Dans une petite ville chinoise noyée dans la corruption, un chauffeur dérobe de l’argent à son patron et se retrouve avec une bande de malfrats à ses trousses. La sinistre, pluvieuse et boueuse petite ville de province où se déroule l’intrigue est déjà à elle seule l’illustration de l’avenir sans issue des protagonistes. La vulgarité d’un parrain local, la dévotion et la brutalité d’un chargé des basses œuvres, la stupidité d’une petite main de cette chaîne criminelle, tout concourt à nous signifier la médiocrité de « héros » à la hauteur de leur environnement minable. Liu Jian évite pourtant en tout point le pensum dépressif par la tonalité qu’il confère à l’ensemble. L’humour noir, les éclats de violence et surtout le tempérament haut en couleur des personnages confère une drôlerie à froid assez irrésistible qui fait de Have a Nice Day un pendant chinois et animé du meilleur des frères Coen. Tout comme ces derniers (en particulier les films moquant les hillbillies comme Blood Simple (1984), Fargo (1996) ou No Country For Old Men (2009)), Liu Jian s’amuse de personnages produits de leur environnement mais porte sur eux une tendresse et un humanisme qui leur fait dépasser la caricature (en particulier l’homme de main).
Le McGuffin est purement matérialiste avec ce sac rempli d’argent après lequel courent tout le monde, symbole de l’ambition aussi médiocre et superficielle (une opération de chirurgie esthétique pour la fiancée de l’un, Un après-midi de chien de Sidney Lumet (1975) n’est pas loin non plus) chez les uns que les chez les autres.

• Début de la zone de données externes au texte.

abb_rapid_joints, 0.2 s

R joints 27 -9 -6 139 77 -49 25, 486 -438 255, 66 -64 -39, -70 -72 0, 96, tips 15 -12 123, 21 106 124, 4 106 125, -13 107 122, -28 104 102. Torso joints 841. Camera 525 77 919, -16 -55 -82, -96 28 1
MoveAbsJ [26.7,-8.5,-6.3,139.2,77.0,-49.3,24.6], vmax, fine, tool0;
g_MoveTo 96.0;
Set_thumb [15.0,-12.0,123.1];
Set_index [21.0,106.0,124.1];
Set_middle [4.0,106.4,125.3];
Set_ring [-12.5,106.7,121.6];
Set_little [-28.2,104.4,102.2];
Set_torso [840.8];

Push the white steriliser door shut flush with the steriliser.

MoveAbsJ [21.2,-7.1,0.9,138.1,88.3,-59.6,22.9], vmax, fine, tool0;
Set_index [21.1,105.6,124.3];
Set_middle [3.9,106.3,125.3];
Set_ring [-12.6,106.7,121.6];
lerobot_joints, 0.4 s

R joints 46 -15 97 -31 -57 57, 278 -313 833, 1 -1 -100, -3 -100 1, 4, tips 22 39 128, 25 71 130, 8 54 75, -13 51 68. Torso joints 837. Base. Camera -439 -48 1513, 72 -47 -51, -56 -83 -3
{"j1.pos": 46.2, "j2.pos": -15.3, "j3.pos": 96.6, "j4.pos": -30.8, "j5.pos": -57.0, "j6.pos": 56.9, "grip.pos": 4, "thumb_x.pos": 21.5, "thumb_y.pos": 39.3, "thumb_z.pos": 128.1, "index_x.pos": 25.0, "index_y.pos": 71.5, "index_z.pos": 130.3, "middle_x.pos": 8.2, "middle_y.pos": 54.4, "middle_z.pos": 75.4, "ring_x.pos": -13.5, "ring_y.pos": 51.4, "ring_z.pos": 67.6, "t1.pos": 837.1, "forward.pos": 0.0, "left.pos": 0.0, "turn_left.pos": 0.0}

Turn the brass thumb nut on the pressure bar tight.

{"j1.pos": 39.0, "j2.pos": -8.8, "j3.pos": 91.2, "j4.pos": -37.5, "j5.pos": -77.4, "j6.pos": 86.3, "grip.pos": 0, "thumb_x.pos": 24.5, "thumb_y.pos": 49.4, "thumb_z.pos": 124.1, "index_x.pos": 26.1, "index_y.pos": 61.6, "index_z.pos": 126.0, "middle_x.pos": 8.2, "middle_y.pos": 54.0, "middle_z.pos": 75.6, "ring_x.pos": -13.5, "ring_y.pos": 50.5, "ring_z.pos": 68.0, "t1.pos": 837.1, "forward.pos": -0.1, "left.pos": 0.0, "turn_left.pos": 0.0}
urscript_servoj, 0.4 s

La bande-son très electro-pop apporte une distance ironique bienvenue à ce jeu de massacre, mais Liu Jian apporte toujours un contrepoint plein d’empathie et de tendresse. Entre le rire moqueur et/ou résigné du malheur, Liu Jian ne choisit pas et c’est ce qui fait tout le prix de Have a Nice Day.
Cette description d’une société gangrenée par le désir de pouvoir, d’argent et de beauté avaient de fortes chances de froisser le comité de censure chinois. En effet, Liu Jian n’hésite pas à taper là où ça peut faire mal. Par petites touches, la politique chinoise est tout simplement dégommée par le réalisateur : un vol de missiles en fond de scène, qui n’a, a priori, rien à voir avec l’intrigue ou même une séquence osée d’animation inspirée de la propagande de l’époque de Mao montrant les rêves des protagonistes. Certainement inaccessibles…
Liu Jian, avec une économie de moyens, parvient à mettre en scène un film qui se tient même si le spectateur devra parfois s’accrocher, ne retrouvant pas ses repères. Le cinéaste se permet en plus de titiller les puissants de son pays. Que demander de plus ? Que Liu Jian soit davantage projeté hors festivals (donc moins censuré) et qu’il bénéficie enfin d’une petite aide financière pour éviter de se tuer à la tâche !
Elvire Rémand.
Have a Nice Day de Liu Jian, Chine, 2017. Projeté au Carrefour du cinéma d’animation au Forum des images.